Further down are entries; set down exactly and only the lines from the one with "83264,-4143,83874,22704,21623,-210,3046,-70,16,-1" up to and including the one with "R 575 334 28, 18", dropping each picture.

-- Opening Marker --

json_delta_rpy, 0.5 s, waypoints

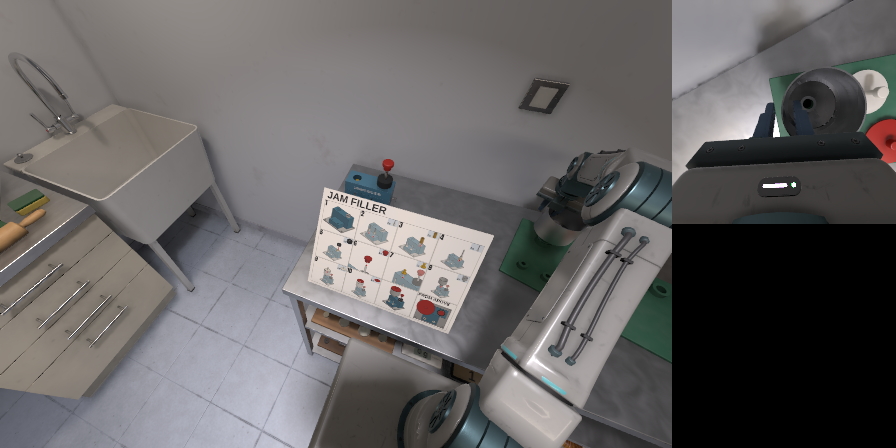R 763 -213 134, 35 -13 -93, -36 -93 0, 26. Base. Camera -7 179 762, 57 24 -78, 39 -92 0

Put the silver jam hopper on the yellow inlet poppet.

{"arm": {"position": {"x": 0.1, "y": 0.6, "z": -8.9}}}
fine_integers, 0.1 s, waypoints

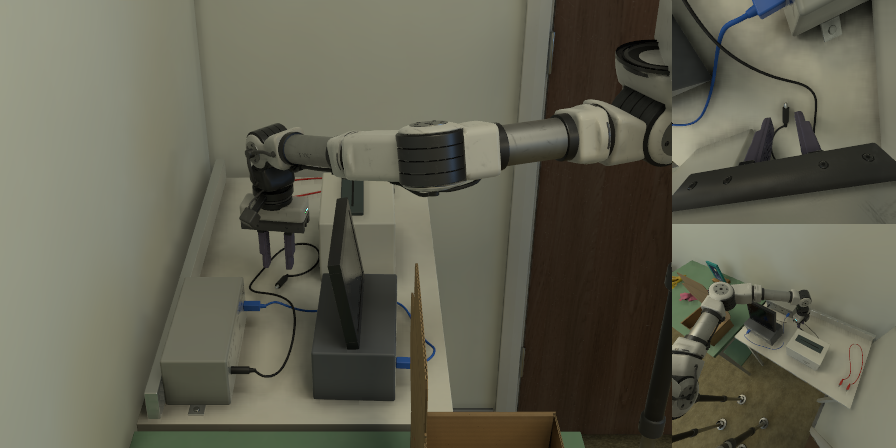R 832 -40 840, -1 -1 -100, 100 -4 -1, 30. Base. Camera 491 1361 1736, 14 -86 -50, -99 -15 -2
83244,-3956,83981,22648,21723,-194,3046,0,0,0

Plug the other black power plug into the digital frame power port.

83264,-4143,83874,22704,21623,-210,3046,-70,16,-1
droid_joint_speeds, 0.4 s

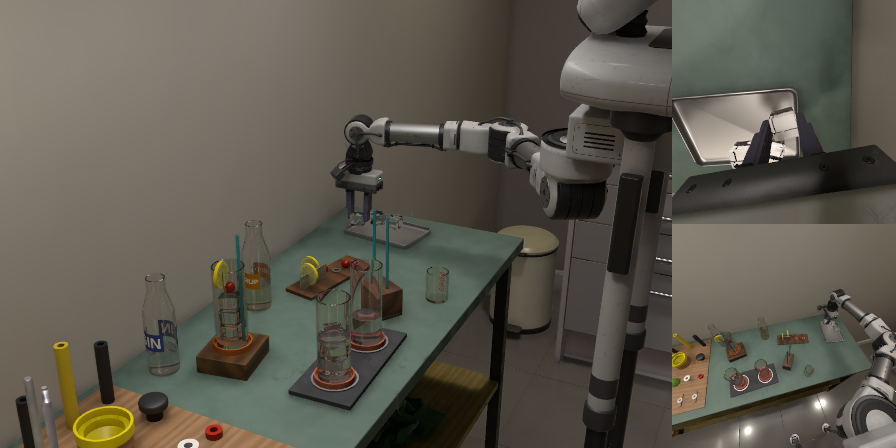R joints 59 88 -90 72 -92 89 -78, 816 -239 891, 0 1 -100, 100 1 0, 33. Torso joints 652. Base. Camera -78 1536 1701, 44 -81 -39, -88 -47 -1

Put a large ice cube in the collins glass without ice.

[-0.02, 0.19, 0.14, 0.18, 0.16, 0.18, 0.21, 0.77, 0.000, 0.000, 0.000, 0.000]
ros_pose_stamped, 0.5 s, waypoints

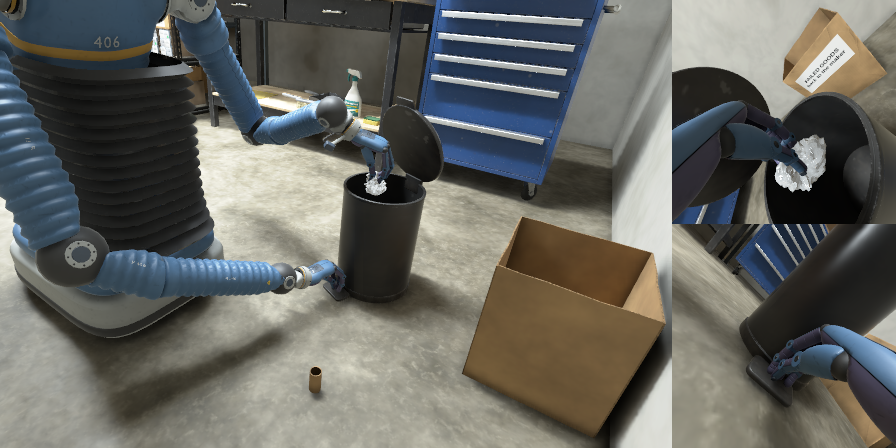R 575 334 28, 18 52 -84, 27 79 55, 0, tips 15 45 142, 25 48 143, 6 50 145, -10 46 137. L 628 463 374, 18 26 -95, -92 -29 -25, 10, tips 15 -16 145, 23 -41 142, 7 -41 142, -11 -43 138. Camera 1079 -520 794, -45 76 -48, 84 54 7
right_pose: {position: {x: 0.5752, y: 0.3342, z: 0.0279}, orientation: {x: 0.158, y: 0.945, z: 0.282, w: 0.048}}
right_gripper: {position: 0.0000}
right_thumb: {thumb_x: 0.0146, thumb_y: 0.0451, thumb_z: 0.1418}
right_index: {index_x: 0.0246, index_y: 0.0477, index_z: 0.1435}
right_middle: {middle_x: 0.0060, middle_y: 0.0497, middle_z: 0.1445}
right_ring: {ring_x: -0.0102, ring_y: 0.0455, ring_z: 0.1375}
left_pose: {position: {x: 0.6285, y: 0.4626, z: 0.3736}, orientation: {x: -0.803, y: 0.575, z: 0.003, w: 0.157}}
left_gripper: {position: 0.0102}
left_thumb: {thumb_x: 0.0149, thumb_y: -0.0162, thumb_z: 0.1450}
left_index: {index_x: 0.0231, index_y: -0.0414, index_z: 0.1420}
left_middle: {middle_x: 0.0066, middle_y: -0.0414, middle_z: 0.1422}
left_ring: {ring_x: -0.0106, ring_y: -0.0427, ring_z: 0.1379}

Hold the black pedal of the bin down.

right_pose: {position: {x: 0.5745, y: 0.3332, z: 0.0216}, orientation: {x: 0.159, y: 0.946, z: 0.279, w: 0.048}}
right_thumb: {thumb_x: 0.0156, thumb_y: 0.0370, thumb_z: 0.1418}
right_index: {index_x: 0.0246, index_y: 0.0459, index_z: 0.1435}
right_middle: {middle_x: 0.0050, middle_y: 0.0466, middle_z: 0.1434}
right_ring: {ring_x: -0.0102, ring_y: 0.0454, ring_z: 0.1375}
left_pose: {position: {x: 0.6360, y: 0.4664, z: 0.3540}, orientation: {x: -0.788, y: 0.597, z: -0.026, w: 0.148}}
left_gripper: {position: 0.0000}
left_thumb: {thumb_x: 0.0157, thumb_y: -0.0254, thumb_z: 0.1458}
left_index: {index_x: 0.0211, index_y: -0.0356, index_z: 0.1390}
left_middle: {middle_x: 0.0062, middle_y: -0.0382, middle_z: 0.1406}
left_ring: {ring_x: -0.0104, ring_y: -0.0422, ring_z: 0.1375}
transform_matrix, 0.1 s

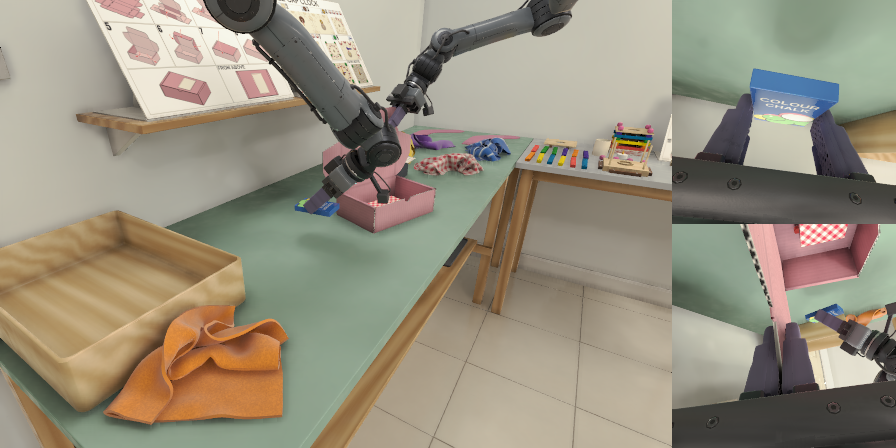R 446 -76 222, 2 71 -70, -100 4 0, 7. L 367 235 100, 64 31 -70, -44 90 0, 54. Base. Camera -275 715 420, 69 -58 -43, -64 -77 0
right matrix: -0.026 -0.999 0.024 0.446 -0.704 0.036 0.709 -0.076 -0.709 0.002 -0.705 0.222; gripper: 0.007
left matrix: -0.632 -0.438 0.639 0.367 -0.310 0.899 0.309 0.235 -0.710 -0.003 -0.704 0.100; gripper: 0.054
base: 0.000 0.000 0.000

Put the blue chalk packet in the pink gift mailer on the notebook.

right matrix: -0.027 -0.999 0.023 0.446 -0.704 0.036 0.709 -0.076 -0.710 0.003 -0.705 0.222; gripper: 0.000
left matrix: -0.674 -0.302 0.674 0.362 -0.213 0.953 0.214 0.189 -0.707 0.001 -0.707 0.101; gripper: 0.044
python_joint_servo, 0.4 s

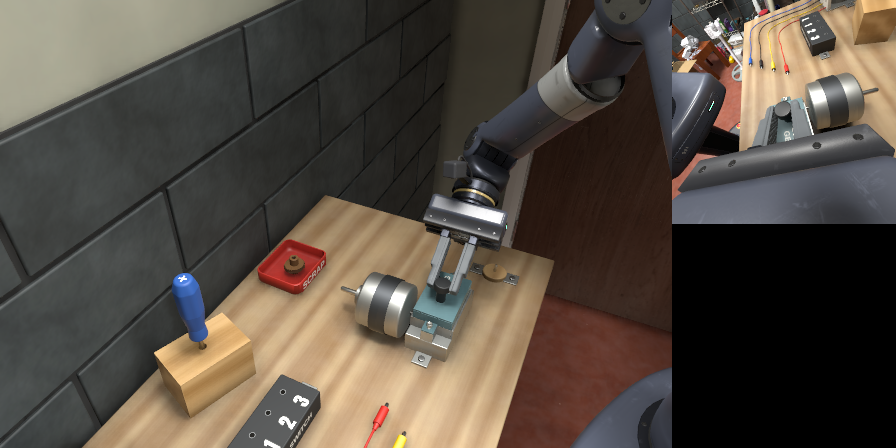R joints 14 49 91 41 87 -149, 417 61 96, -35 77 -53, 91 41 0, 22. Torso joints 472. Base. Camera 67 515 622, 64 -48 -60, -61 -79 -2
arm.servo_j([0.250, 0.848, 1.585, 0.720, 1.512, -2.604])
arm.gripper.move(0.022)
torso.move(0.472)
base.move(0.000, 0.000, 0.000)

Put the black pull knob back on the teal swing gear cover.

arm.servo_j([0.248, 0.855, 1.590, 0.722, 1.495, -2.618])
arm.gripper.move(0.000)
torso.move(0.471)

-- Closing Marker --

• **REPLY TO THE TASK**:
83264,-4143,83874,22704,21623,-210,3046,-70,16,-1
droid_joint_speeds, 0.4 s

R joints 59 88 -90 72 -92 89 -78, 816 -239 891, 0 1 -100, 100 1 0, 33. Torso joints 652. Base. Camera -78 1536 1701, 44 -81 -39, -88 -47 -1

Put a large ice cube in the collins glass without ice.

[-0.02, 0.19, 0.14, 0.18, 0.16, 0.18, 0.21, 0.77, 0.000, 0.000, 0.000, 0.000]
ros_pose_stamped, 0.5 s, waypoints

R 575 334 28, 18 52 -84, 27 79 55, 0, tips 15 45 142, 25 48 143, 6 50 145, -10 46 137. L 628 463 374, 18 26 -95, -92 -29 -25, 10, tips 15 -16 145, 23 -41 142, 7 -41 142, -11 -43 138. Camera 1079 -520 794, -45 76 -48, 84 54 7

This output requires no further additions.